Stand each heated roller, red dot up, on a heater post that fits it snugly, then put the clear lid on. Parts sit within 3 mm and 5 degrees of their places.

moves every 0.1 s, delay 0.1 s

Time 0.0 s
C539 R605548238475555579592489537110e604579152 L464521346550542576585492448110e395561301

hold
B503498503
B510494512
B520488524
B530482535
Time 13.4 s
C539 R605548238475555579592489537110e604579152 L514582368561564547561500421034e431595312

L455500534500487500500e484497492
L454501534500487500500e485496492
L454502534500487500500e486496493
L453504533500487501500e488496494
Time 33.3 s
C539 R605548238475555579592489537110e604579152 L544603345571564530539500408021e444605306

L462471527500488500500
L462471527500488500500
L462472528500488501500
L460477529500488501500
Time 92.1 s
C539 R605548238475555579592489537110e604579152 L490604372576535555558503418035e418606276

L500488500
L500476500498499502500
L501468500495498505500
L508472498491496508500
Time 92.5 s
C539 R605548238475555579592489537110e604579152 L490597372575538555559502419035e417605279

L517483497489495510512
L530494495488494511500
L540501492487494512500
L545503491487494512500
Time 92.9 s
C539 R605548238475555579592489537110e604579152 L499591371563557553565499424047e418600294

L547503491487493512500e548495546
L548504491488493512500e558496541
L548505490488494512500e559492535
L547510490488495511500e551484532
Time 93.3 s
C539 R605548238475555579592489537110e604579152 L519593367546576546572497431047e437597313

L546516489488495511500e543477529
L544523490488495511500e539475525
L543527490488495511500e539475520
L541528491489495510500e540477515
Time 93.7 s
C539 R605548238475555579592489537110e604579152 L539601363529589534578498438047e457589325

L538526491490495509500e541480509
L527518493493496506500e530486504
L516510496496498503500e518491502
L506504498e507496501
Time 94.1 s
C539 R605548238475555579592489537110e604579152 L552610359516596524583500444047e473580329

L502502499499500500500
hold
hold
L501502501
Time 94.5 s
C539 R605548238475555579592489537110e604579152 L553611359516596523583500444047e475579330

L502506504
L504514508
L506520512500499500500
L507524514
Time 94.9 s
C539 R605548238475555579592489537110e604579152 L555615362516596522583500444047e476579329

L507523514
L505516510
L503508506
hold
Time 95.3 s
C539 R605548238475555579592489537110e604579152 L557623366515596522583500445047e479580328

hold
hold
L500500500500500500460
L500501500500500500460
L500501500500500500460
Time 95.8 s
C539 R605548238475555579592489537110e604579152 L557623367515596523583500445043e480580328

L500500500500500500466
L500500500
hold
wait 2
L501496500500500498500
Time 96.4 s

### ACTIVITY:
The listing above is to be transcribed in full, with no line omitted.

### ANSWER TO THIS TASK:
Stand each heated roller, red dot up, on a heater post that fits it snugly, then put the clear lid on. Parts sit within 3 mm and 5 degrees of their places.

moves every 0.1 s, delay 0.1 s

Time 0.0 s
C539 R605548238475555579592489537110e604579152 L464521346550542576585492448110e395561301

hold
B503498503
B510494512
B520488524
B530482535
Time 13.4 s
C539 R605548238475555579592489537110e604579152 L514582368561564547561500421034e431595312

L455500534500487500500e484497492
L454501534500487500500e485496492
L454502534500487500500e486496493
L453504533500487501500e488496494
Time 33.3 s
C539 R605548238475555579592489537110e604579152 L544603345571564530539500408021e444605306

L462471527500488500500
L462471527500488500500
L462472528500488501500
L460477529500488501500
Time 92.1 s
C539 R605548238475555579592489537110e604579152 L490604372576535555558503418035e418606276

L500488500
L500476500498499502500
L501468500495498505500
L508472498491496508500
Time 92.5 s
C539 R605548238475555579592489537110e604579152 L490597372575538555559502419035e417605279

L517483497489495510512
L530494495488494511500
L540501492487494512500
L545503491487494512500
Time 92.9 s
C539 R605548238475555579592489537110e604579152 L499591371563557553565499424047e418600294

L547503491487493512500e548495546
L548504491488493512500e558496541
L548505490488494512500e559492535
L547510490488495511500e551484532
Time 93.3 s
C539 R605548238475555579592489537110e604579152 L519593367546576546572497431047e437597313

L546516489488495511500e543477529
L544523490488495511500e539475525
L543527490488495511500e539475520
L541528491489495510500e540477515
Time 93.7 s
C539 R605548238475555579592489537110e604579152 L539601363529589534578498438047e457589325

L538526491490495509500e541480509
L527518493493496506500e530486504
L516510496496498503500e518491502
L506504498e507496501
Time 94.1 s
C539 R605548238475555579592489537110e604579152 L552610359516596524583500444047e473580329

L502502499499500500500
hold
hold
L501502501
Time 94.5 s
C539 R605548238475555579592489537110e604579152 L553611359516596523583500444047e475579330

L502506504
L504514508
L506520512500499500500
L507524514
Time 94.9 s
C539 R605548238475555579592489537110e604579152 L555615362516596522583500444047e476579329

L507523514
L505516510
L503508506
hold
Time 95.3 s
C539 R605548238475555579592489537110e604579152 L557623366515596522583500445047e479580328

hold
hold
L500500500500500500460
L500501500500500500460
L500501500500500500460
Time 95.8 s
C539 R605548238475555579592489537110e604579152 L557623367515596523583500445043e480580328

L500500500500500500466
L500500500
hold
wait 2
L501496500500500498500
Time 96.4 s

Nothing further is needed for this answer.